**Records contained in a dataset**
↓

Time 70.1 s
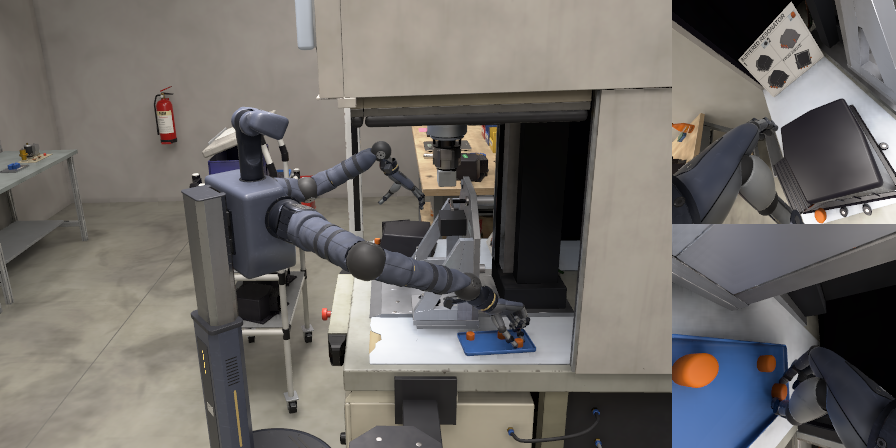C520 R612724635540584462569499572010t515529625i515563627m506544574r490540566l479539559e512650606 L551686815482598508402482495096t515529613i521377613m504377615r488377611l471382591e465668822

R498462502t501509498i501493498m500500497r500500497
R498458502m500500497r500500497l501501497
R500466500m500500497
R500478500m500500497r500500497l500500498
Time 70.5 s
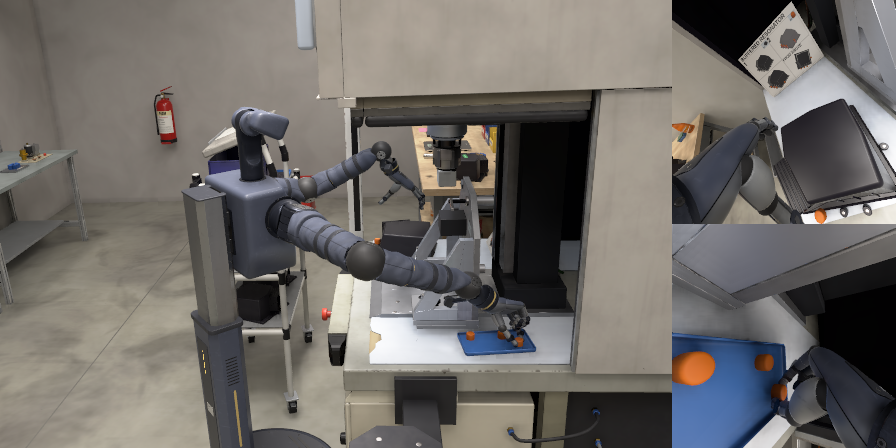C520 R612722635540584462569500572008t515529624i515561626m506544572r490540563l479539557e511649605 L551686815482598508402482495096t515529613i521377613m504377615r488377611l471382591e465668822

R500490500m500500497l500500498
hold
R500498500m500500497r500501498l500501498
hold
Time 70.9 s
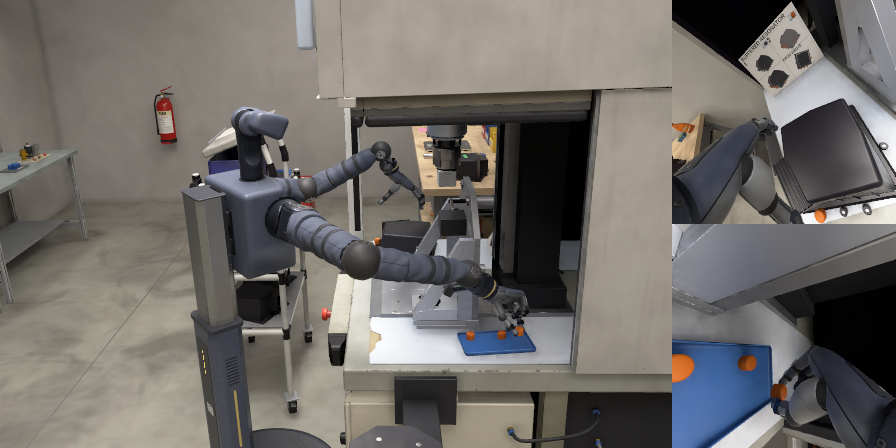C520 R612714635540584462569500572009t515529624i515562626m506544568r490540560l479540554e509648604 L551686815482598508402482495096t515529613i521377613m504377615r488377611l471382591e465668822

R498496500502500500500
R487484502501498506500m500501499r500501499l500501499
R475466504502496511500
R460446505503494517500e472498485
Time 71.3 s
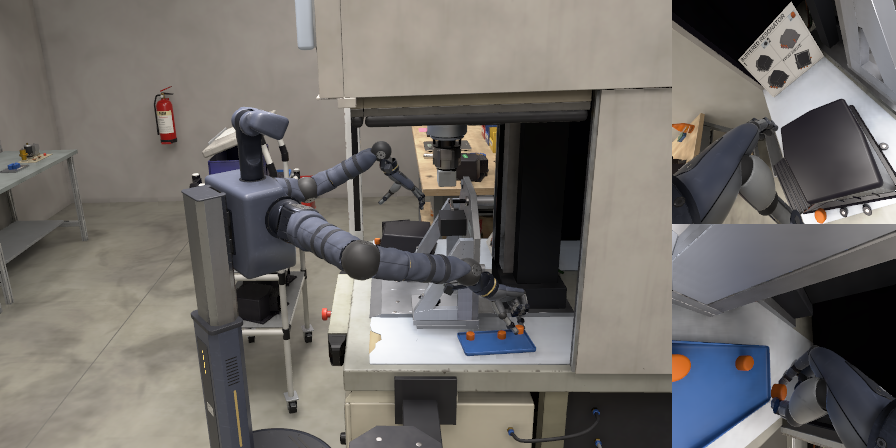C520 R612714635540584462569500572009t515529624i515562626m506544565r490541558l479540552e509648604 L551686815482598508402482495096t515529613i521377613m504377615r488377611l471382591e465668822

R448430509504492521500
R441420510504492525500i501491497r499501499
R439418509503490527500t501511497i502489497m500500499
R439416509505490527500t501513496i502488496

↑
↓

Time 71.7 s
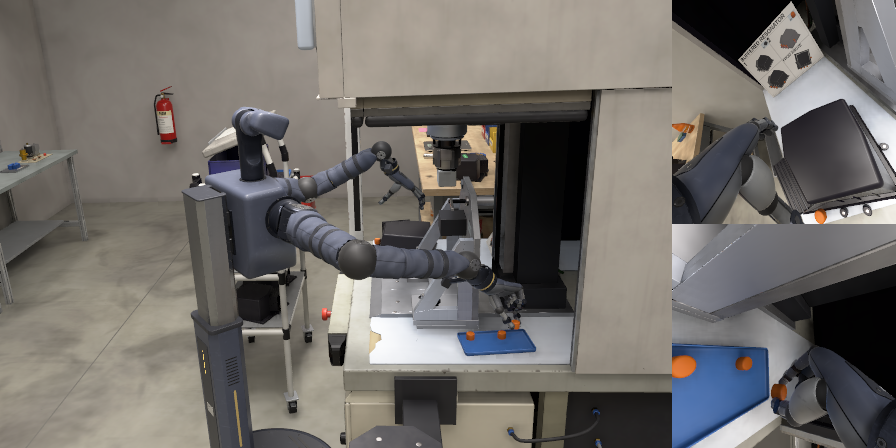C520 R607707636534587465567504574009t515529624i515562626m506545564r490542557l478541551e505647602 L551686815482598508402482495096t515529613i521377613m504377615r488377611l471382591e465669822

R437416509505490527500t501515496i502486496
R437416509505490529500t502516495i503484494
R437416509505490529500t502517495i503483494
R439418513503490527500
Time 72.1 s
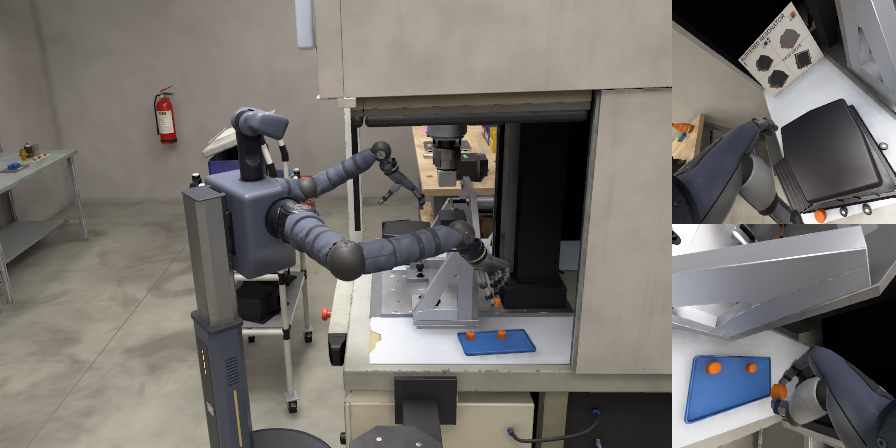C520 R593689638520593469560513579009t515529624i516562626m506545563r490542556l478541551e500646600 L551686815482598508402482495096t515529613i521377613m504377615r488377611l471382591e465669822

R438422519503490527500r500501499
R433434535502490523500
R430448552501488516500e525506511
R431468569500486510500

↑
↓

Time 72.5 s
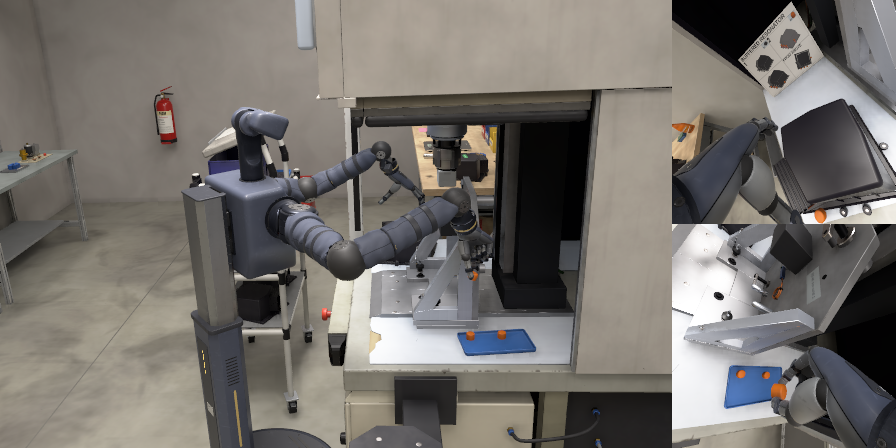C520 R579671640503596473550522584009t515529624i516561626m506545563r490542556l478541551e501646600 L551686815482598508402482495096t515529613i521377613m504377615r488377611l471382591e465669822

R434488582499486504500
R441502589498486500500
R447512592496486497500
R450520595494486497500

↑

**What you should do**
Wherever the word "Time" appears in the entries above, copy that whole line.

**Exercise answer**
Time 70.1 s
Time 70.5 s
Time 70.9 s
Time 71.3 s
Time 71.7 s
Time 72.1 s
Time 72.5 s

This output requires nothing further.